Геннадий поднял деревяшку. Лариса пригляделась. Уточка. Маленькая деревянная уточка, ещё грубая, без деталей, но уже узнаваемая.

– Для внука, – сказал он, не поднимая глаз.

И Лариса увидела, что на столе нет ни одной бутылки. Только стружки, чашка с чаем и сахарница с трещиной.

Кран по-прежнему капал. Но ей показалось, что звук стал другим. Не как секунды, утекающие в никуда. А как стук. Маленький, равномерный, терпеливый. Как сердцебиение.

***

Борис Петрович вышел на площадку утром, как обычно. С кружкой чая, в клетчатых тапках. Тимофей крутился под ногами.

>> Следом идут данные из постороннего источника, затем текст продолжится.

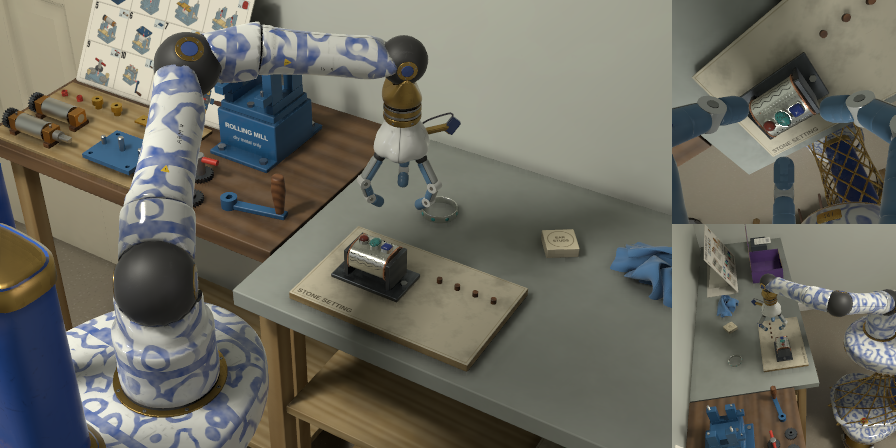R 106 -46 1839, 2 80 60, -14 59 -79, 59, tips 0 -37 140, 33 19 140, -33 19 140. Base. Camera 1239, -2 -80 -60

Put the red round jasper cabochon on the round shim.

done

Дверь Ивановых открылась. Вышел Геннадий. В руках пакет. Борис Петрович смотрел глазами с прищуром.

– На рыбалку, Геннадий?

– В магазин, Борис Петрович.

Старик посмотрел на пакет. Обычный пакет, из которого ничего не торчит.

– И что сегодня берёшь?

– Творог. Дочка просит. Говорит, кальций нужен.

Борис Петрович постоял. Отпил чай. Кивнул.

– Тимофей, – сказал он коту, когда Геннадий скрылся за дверью подъезда. – Кажется, у Ивановых поменялся распорядок. Теперь день творожный, день кашный.

Кот мяукнул.

– Нет, я серьёзно. Тишина какая. Ни бутылок, ни ругани. Странные дела.

Он допил чай и посмотрел в окно подъезда. Первый настоящий снег, не мокрый, а белый и лёгкий, падал на двор. Ложился на скамейки, на машины, на голые ветки тополя. И всё выглядело чистым. Хотя бы на время.

Борис Петрович вернулся в квартиру. Снял с полки фотографию Галины. Посмотрел долго. Погладил пальцем рамку.

– Видишь, Галь? Бывает и так.

Поставил фотографию обратно. Тимофей запрыгнул на диван, и они сидели вдвоём в тишине, пока снег за окном покрывал двор ровным белым слоем. Под ним прятались и грязь, и старые листья, и всё, что накопилось за долгую осень.